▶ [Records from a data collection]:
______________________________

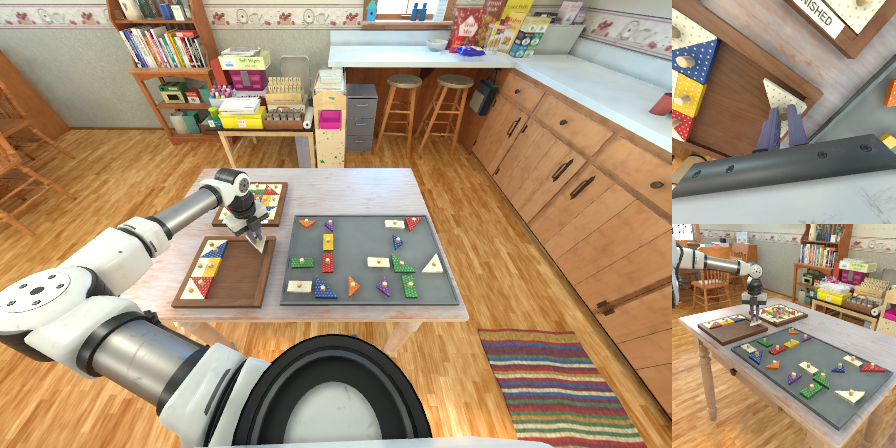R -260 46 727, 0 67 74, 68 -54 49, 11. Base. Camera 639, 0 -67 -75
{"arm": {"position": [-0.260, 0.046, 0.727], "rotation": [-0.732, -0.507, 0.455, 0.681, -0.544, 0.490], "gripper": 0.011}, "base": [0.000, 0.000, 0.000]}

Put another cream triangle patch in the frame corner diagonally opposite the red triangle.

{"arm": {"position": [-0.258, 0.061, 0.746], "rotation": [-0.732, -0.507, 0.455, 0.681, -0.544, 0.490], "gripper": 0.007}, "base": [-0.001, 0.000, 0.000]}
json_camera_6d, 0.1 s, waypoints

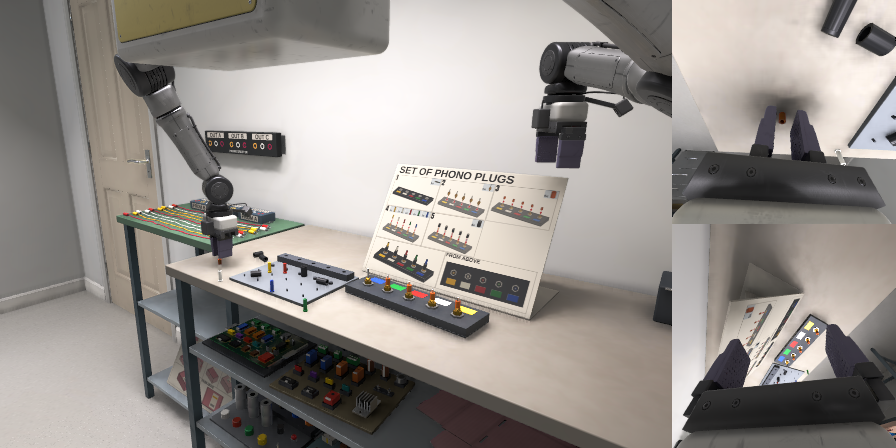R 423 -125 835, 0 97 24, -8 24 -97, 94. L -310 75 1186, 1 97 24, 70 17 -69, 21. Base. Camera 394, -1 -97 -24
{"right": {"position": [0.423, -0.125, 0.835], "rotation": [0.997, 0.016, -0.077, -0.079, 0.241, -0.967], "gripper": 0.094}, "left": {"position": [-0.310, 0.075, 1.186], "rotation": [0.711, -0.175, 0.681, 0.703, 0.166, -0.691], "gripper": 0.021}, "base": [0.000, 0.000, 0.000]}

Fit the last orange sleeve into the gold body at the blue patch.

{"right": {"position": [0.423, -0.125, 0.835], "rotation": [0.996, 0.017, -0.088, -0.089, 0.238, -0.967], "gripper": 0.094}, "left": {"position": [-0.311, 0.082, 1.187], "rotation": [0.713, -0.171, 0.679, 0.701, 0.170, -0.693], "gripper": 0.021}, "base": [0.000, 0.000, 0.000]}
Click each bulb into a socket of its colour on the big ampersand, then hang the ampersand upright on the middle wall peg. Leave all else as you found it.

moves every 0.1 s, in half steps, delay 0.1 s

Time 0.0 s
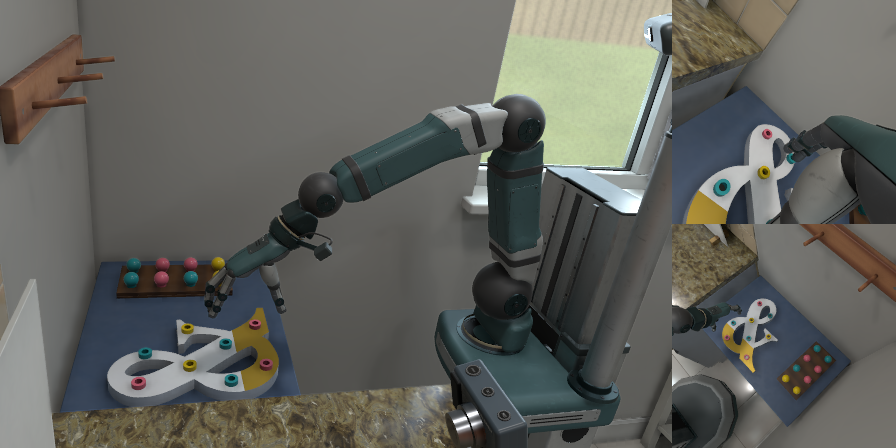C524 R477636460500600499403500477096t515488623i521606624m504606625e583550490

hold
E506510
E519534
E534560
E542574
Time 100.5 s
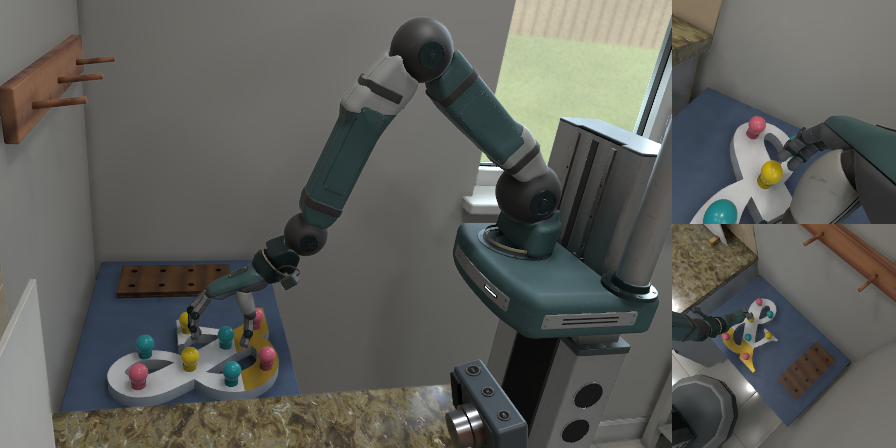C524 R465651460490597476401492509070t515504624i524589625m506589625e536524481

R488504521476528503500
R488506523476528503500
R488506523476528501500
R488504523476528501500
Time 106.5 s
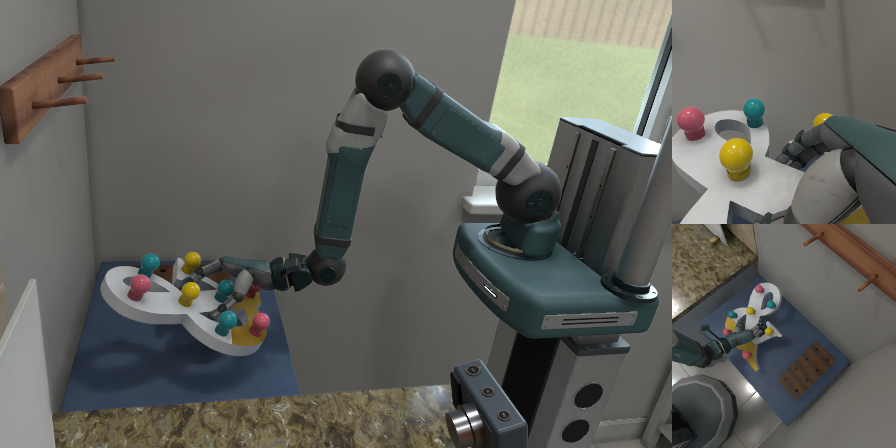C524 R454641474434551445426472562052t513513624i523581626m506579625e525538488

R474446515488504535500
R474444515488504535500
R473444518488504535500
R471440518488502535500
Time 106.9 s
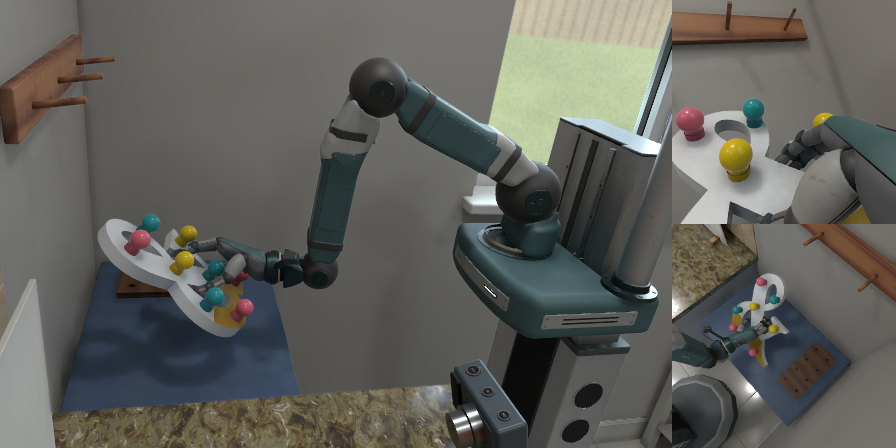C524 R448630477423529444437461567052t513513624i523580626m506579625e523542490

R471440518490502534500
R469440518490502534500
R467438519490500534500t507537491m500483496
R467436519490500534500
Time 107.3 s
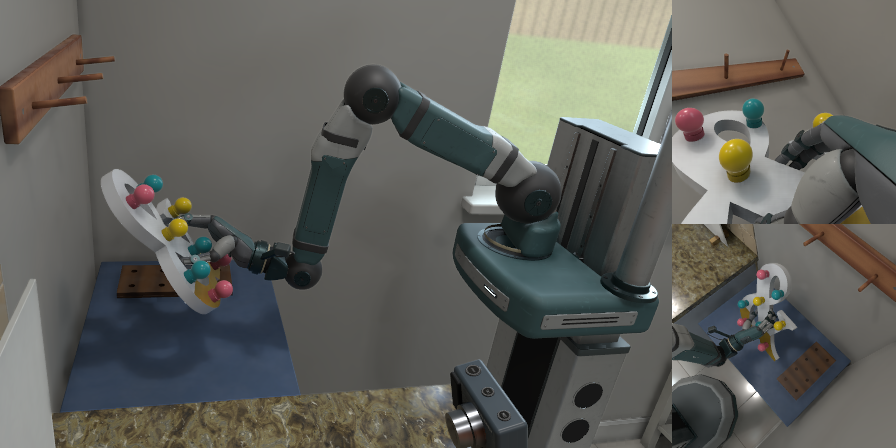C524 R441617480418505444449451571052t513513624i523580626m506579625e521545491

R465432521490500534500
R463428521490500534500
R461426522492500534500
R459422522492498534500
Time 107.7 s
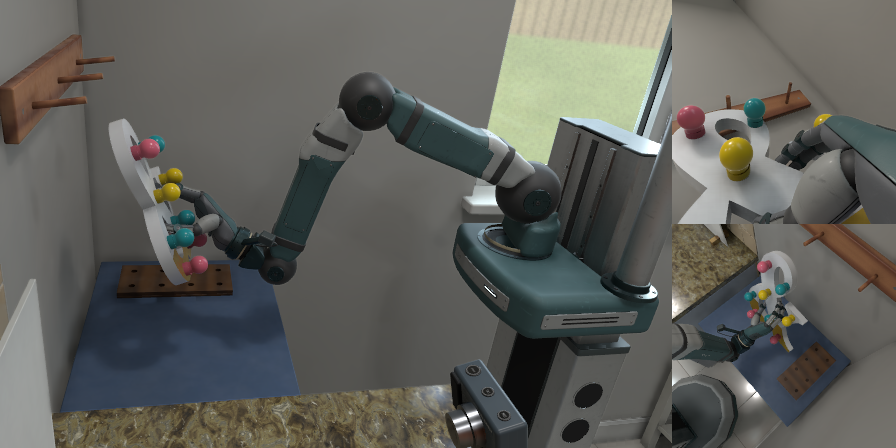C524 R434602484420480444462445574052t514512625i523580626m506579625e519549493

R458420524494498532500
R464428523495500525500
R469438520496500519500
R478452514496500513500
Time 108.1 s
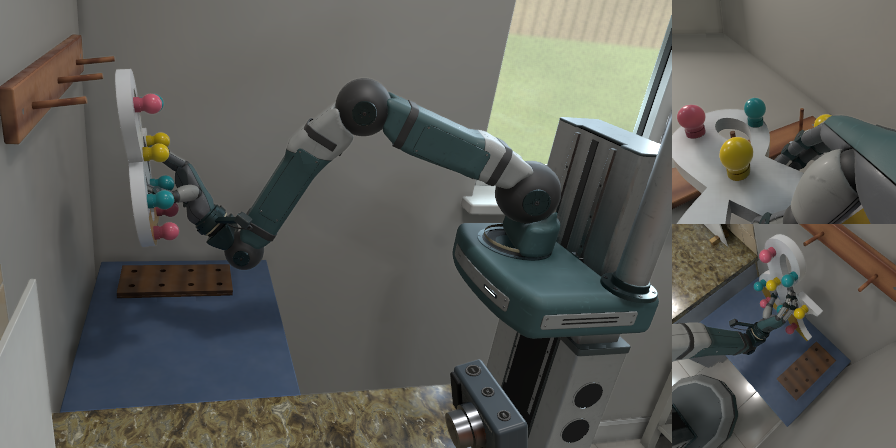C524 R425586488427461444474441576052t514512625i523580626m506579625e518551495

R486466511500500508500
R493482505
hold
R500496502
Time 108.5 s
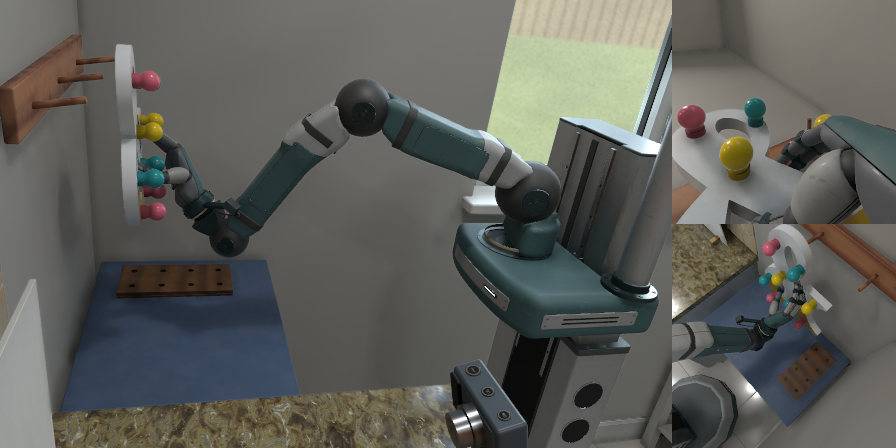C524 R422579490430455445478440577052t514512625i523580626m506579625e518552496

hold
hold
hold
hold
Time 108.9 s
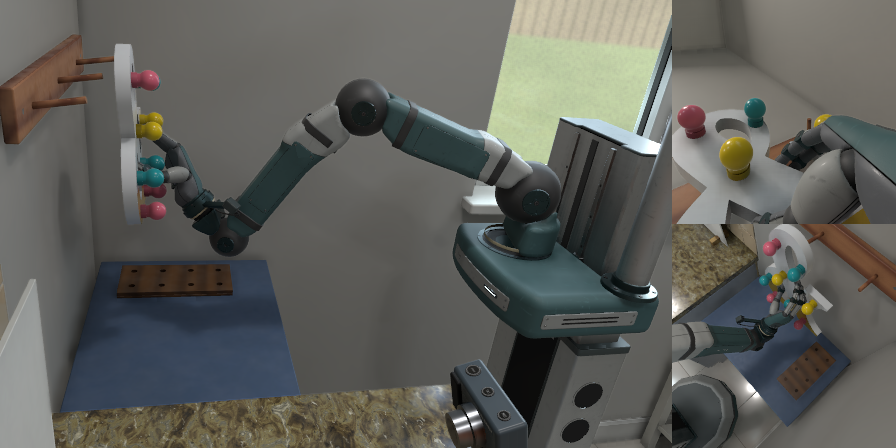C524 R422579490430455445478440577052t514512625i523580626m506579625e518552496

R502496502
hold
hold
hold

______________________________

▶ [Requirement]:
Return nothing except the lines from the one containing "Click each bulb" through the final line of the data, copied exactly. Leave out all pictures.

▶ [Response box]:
Click each bulb into a socket of its colour on the big ampersand, then hang the ampersand upright on the middle wall peg. Leave all else as you found it.

moves every 0.1 s, in half steps, delay 0.1 s

Time 0.0 s
C524 R477636460500600499403500477096t515488623i521606624m504606625e583550490

hold
E506510
E519534
E534560
E542574
Time 100.5 s
C524 R465651460490597476401492509070t515504624i524589625m506589625e536524481

R488504521476528503500
R488506523476528503500
R488506523476528501500
R488504523476528501500
Time 106.5 s
C524 R454641474434551445426472562052t513513624i523581626m506579625e525538488

R474446515488504535500
R474444515488504535500
R473444518488504535500
R471440518488502535500
Time 106.9 s
C524 R448630477423529444437461567052t513513624i523580626m506579625e523542490

R471440518490502534500
R469440518490502534500
R467438519490500534500t507537491m500483496
R467436519490500534500
Time 107.3 s
C524 R441617480418505444449451571052t513513624i523580626m506579625e521545491

R465432521490500534500
R463428521490500534500
R461426522492500534500
R459422522492498534500
Time 107.7 s
C524 R434602484420480444462445574052t514512625i523580626m506579625e519549493

R458420524494498532500
R464428523495500525500
R469438520496500519500
R478452514496500513500
Time 108.1 s
C524 R425586488427461444474441576052t514512625i523580626m506579625e518551495

R486466511500500508500
R493482505
hold
R500496502
Time 108.5 s
C524 R422579490430455445478440577052t514512625i523580626m506579625e518552496

hold
hold
hold
hold
Time 108.9 s
C524 R422579490430455445478440577052t514512625i523580626m506579625e518552496

R502496502
hold
hold
hold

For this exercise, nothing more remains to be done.